Malaysia’s government has requested that the social media giants Meta and TikTok present a plan of how they intend to clamp down on offensive content on their platforms, as the government reported a sharp increase in content removal requests.
According to a joint statement yesterday from the Communications and Multimedia Commission and the Malaysian police, the two tech giants attended a meeting led by Communications Minister Fahmi Fadzil a day earlier, at which they were told to improve their monitoring efforts.
“TikTok and Meta have been required to provide an improvement plan and strategy with comprehensive details as agreed in the meeting,” the statement said.
The statement also reported a sharp increase in the amount of “harmful” content being posted to social media. It said that the government referred 51,638 cases to social media platforms, including Meta and TikTok, for further action in the first three months of 2024. This compared to 42,904 cases for the whole of 2023, the statement added.

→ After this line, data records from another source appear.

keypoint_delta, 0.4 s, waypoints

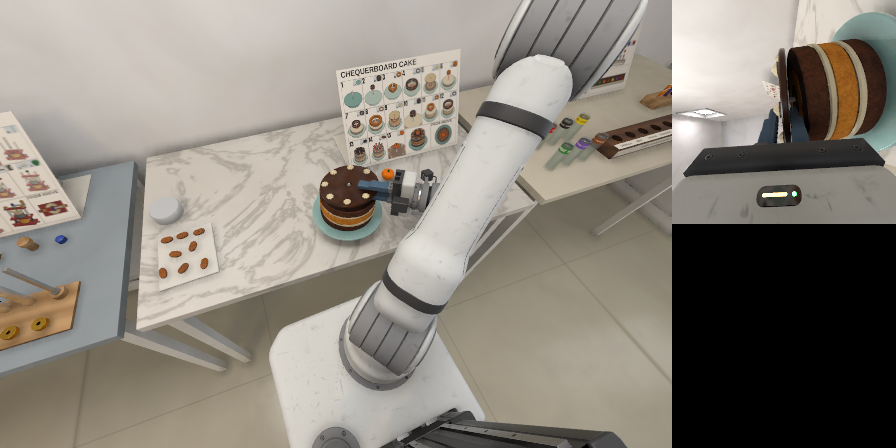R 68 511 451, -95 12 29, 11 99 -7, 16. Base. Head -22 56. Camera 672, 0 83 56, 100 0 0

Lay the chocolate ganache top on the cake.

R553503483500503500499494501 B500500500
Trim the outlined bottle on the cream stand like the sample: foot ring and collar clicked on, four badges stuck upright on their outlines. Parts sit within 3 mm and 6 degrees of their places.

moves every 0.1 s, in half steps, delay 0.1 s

The statement did not specify why this content was referred to tech companies, but expressed a particular concern about any content touching on the so-called “3Rs”: race, religion, and royalty. The firms were also asked to improve their removal of posts linked to scams and illegal gambling.

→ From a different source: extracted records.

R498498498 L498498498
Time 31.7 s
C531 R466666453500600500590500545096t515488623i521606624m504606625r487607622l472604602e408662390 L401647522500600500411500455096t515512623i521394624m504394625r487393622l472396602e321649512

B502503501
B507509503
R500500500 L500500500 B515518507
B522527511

The sharp uptick in the number of content review and removal requests reflects the delicate line that Prime Minister Anwar Ibrahim is now being forced to walk. The 18 months since he took office have been marked by the increasingly sophisticated use of social media platforms by his Malay right-wing opponents to undermine Anwar’s leadership and the credibility of his multi-ethnic Pakatan Harapan coalition. A lot of this content focuses on advancing a vision of Malaysian identity that is exclusively Malay, Muslim, and conservative, and detailing the various alleged ways in which Anwar’s government is undermining Malay privileges in favor of a variety of maligned “outgroups,” including the country’s economically-dominant ethnic Chinese minority.

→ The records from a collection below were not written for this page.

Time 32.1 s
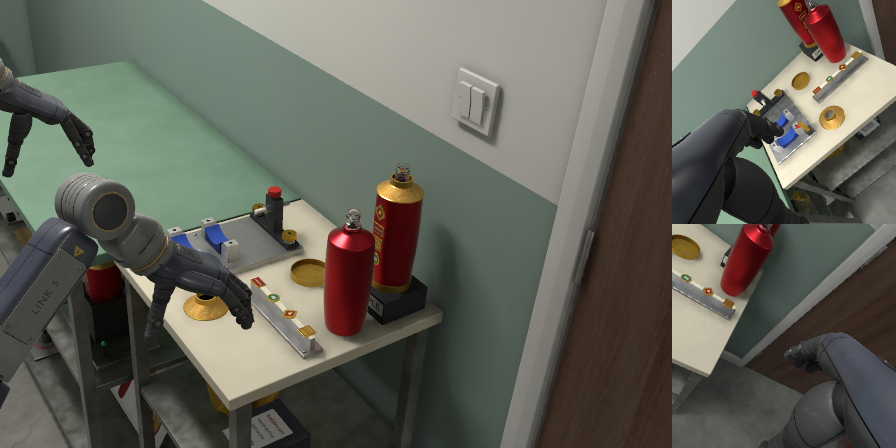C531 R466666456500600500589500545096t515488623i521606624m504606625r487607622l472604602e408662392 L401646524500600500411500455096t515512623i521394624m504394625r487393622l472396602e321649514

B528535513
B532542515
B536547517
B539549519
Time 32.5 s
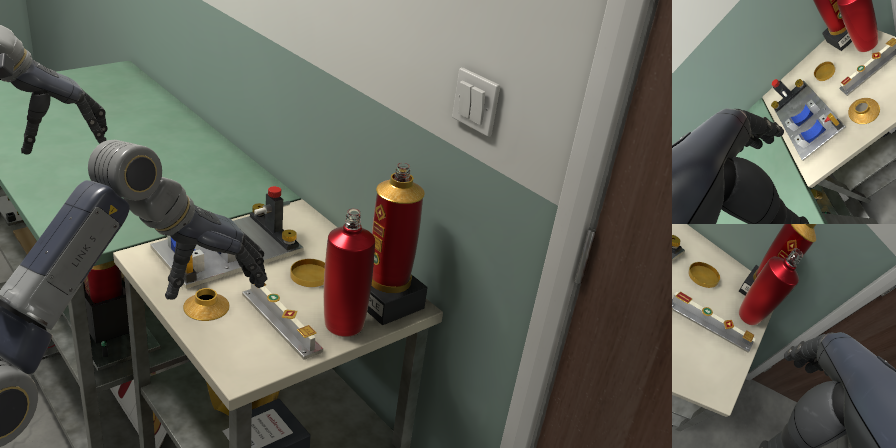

It is also clear that this online rhetoric can have real-world effects. Last month, a furor erupted online when socks printed with the word “Allah,” the Arabic word for God, were found to be sold at KK Mart, the country’s second-largest mini-market chain. After an ensuing outrage on social media, KK Mart apologized, though this did not prevent two of the chain’s executives from being charged with “hurting religious feelings.” Vigilantes later attacked at least three KK Mart branches with petrol bombs and Molotov cocktails. A similar outrage followed this week, this time regarding a Malaysian shoe company.
While state institutions have felt the need to investigate these “crimes,” the Anwar administration has shown a growing determination to suppress speech relating to the 3Rs, both online and offline, on the not unreasonable grounds that it poses a threat to the country’s ethnic harmony. The most prominent recent example is the government’s recent prosecution of Muhammad Sanusi Md Nor, the caretaker chief minister of Kedah state and a prominent member of the Islamist party PAS. Last July, Sanusi was charged under the Sedition Act after a political speech in which he questioned decisions taken by the country’s king regarding the formation of government at the federal and state levels.
Still, there is a heated debate as to whether the government should be actively trying to repress even harmful speech. In an article for The Diplomat last August, Aizat Shamsuddin defended the Anwar government’s decision to prosecute Sanusi under the Sedition Act, arguing that the government had an interest in preventing the spread of right-wing extremism, both on- and offline. leaders from PAS and its coalition partner Bersatu, he argued, “do not engage in democracy to strengthen it but rather to further their own illiberal interests and undermine democratic institutions.”
At the same time, Anwar has come under fire from liberal critics who say he has backtracked on a promise to defend free speech when he came into office in 2022, and presided over widening censorship to combat his conservative opponents – in some cases using the very same repressive tools as previous administrations. Some have argued that this will only deepen suspicions of state institutions and reinforce the credibility of the very right-wing Malay-Islamist conspiracy theories that the Anwar government is hoping to
With Anwar’s opponents massing ahead of the next election in early 2028, the difficulty of striking a balance between defending free speech principles and suppressing the most harmful right-wing “hate speech” is set to become worse before it gets better.